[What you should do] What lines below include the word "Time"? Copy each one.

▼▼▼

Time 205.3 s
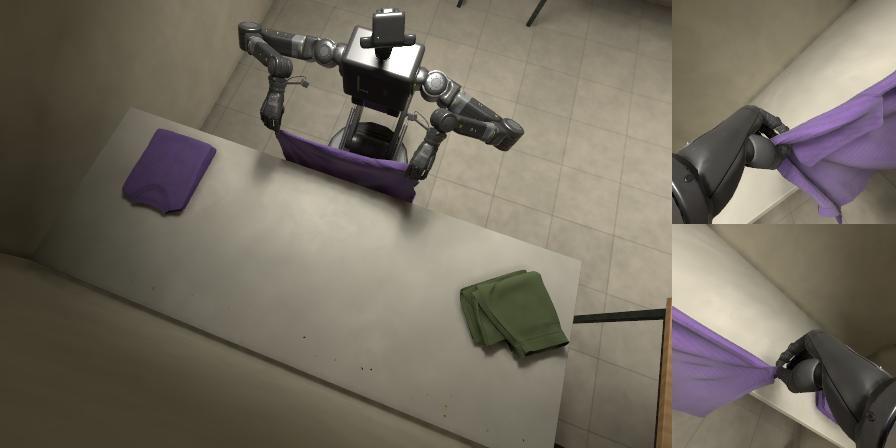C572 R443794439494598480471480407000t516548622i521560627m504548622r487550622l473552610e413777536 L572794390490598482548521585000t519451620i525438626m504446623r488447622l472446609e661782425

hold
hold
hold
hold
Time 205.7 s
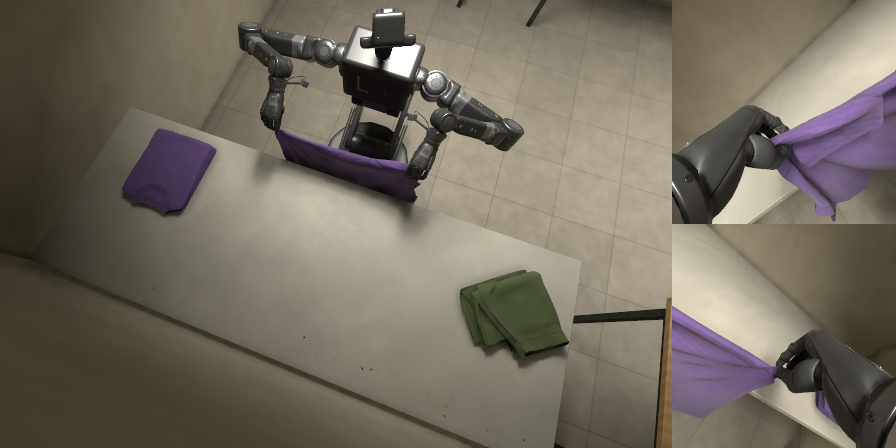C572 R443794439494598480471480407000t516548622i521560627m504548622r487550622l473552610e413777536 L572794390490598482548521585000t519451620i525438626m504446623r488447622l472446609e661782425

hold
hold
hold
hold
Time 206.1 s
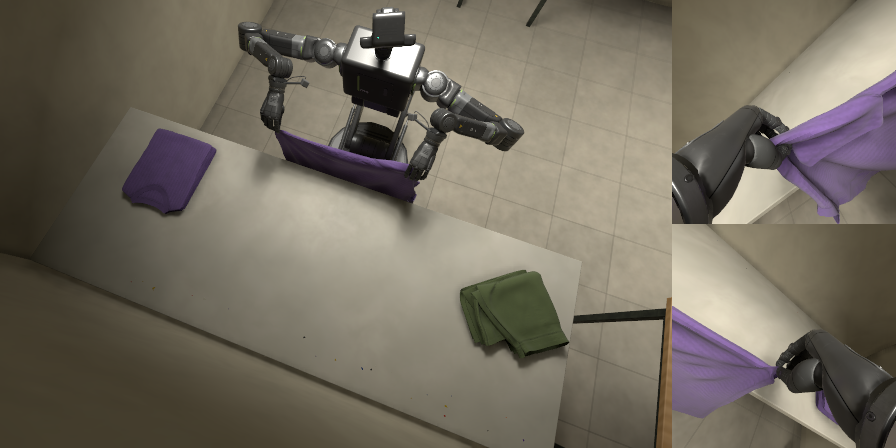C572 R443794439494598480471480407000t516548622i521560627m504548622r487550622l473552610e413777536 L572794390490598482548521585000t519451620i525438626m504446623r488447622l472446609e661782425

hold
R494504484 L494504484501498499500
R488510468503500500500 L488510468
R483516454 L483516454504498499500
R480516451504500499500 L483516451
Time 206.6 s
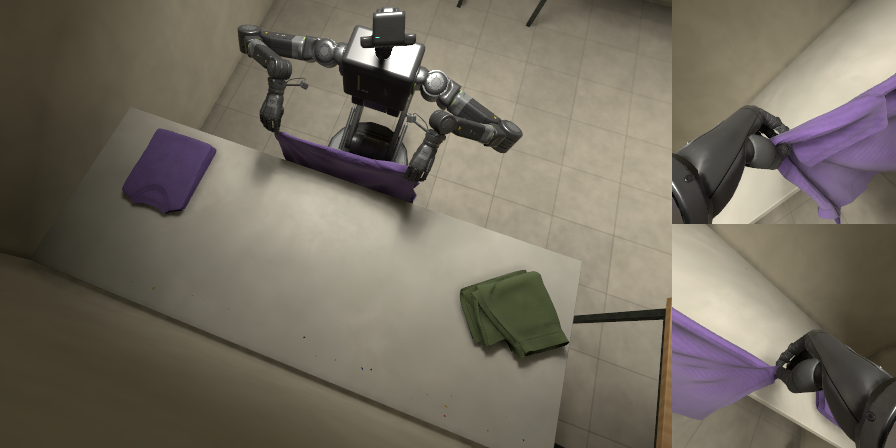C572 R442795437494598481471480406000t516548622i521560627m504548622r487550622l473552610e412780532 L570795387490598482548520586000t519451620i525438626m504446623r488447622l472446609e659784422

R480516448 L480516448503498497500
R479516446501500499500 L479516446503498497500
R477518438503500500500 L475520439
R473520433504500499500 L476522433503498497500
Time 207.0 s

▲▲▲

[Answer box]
Time 205.3 s
Time 205.7 s
Time 206.1 s
Time 206.6 s
Time 207.0 s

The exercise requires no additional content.